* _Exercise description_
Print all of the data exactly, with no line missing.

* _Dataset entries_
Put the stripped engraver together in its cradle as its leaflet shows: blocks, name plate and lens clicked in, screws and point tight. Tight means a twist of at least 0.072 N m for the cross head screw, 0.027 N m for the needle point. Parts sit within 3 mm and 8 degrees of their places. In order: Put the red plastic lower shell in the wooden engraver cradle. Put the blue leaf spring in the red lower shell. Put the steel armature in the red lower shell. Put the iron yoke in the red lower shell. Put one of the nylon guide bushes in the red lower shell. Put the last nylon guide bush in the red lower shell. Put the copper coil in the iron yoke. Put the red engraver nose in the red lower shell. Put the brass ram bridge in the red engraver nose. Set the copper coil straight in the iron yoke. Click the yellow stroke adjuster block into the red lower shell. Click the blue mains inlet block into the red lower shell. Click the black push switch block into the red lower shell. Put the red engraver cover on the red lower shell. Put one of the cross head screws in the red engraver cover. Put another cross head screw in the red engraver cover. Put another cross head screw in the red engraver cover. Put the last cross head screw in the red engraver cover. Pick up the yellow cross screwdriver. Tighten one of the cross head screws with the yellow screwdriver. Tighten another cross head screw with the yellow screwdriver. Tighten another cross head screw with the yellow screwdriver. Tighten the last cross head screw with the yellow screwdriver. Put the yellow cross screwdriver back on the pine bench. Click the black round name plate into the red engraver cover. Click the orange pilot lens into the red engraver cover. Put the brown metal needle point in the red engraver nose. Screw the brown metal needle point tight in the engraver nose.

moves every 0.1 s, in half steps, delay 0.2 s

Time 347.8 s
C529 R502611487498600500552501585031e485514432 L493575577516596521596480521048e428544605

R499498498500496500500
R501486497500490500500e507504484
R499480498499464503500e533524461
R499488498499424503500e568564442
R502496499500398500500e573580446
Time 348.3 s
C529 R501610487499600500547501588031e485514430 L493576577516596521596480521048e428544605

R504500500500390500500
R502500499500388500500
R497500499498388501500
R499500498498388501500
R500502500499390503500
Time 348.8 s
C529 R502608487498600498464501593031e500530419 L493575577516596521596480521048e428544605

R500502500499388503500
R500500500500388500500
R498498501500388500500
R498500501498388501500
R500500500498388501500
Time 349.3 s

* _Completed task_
Put the stripped engraver together in its cradle as its leaflet shows: blocks, name plate and lens clicked in, screws and point tight. Tight means a twist of at least 0.072 N m for the cross head screw, 0.027 N m for the needle point. Parts sit within 3 mm and 8 degrees of their places. In order: Put the red plastic lower shell in the wooden engraver cradle. Put the blue leaf spring in the red lower shell. Put the steel armature in the red lower shell. Put the iron yoke in the red lower shell. Put one of the nylon guide bushes in the red lower shell. Put the last nylon guide bush in the red lower shell. Put the copper coil in the iron yoke. Put the red engraver nose in the red lower shell. Put the brass ram bridge in the red engraver nose. Set the copper coil straight in the iron yoke. Click the yellow stroke adjuster block into the red lower shell. Click the blue mains inlet block into the red lower shell. Click the black push switch block into the red lower shell. Put the red engraver cover on the red lower shell. Put one of the cross head screws in the red engraver cover. Put another cross head screw in the red engraver cover. Put another cross head screw in the red engraver cover. Put the last cross head screw in the red engraver cover. Pick up the yellow cross screwdriver. Tighten one of the cross head screws with the yellow screwdriver. Tighten another cross head screw with the yellow screwdriver. Tighten another cross head screw with the yellow screwdriver. Tighten the last cross head screw with the yellow screwdriver. Put the yellow cross screwdriver back on the pine bench. Click the black round name plate into the red engraver cover. Click the orange pilot lens into the red engraver cover. Put the brown metal needle point in the red engraver nose. Screw the brown metal needle point tight in the engraver nose.

moves every 0.1 s, in half steps, delay 0.2 s

Time 347.8 s
C529 R502611487498600500552501585031e485514432 L493575577516596521596480521048e428544605

R499498498500496500500
R501486497500490500500e507504484
R499480498499464503500e533524461
R499488498499424503500e568564442
R502496499500398500500e573580446
Time 348.3 s
C529 R501610487499600500547501588031e485514430 L493576577516596521596480521048e428544605

R504500500500390500500
R502500499500388500500
R497500499498388501500
R499500498498388501500
R500502500499390503500
Time 348.8 s
C529 R502608487498600498464501593031e500530419 L493575577516596521596480521048e428544605

R500502500499388503500
R500500500500388500500
R498498501500388500500
R498500501498388501500
R500500500498388501500
Time 349.3 s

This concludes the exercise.